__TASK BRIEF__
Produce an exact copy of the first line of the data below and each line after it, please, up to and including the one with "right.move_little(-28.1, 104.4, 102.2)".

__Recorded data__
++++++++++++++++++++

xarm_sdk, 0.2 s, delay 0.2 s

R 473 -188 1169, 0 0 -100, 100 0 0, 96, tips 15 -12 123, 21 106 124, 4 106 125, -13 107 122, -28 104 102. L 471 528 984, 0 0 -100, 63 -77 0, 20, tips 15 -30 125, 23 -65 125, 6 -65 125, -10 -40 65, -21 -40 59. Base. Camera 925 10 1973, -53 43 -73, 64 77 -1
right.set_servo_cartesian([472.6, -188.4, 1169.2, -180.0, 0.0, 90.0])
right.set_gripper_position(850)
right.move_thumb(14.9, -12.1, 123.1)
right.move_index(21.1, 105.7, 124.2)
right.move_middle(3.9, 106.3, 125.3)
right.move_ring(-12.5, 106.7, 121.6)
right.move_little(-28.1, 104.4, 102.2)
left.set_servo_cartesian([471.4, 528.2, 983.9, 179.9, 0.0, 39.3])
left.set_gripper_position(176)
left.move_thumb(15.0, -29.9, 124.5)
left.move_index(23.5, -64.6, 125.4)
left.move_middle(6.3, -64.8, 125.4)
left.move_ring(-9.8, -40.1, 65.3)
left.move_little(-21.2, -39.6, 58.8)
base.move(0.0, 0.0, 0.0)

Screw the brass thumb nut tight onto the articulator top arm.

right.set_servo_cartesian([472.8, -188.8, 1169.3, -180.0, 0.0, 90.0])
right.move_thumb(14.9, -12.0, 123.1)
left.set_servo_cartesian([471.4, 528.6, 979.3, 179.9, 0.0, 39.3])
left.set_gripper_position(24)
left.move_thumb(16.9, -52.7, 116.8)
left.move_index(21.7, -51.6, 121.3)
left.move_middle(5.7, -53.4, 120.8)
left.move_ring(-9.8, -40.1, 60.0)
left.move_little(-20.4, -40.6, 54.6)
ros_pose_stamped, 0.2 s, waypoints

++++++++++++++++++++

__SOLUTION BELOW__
xarm_sdk, 0.2 s, delay 0.2 s

R 473 -188 1169, 0 0 -100, 100 0 0, 96, tips 15 -12 123, 21 106 124, 4 106 125, -13 107 122, -28 104 102. L 471 528 984, 0 0 -100, 63 -77 0, 20, tips 15 -30 125, 23 -65 125, 6 -65 125, -10 -40 65, -21 -40 59. Base. Camera 925 10 1973, -53 43 -73, 64 77 -1
right.set_servo_cartesian([472.6, -188.4, 1169.2, -180.0, 0.0, 90.0])
right.set_gripper_position(850)
right.move_thumb(14.9, -12.1, 123.1)
right.move_index(21.1, 105.7, 124.2)
right.move_middle(3.9, 106.3, 125.3)
right.move_ring(-12.5, 106.7, 121.6)
right.move_little(-28.1, 104.4, 102.2)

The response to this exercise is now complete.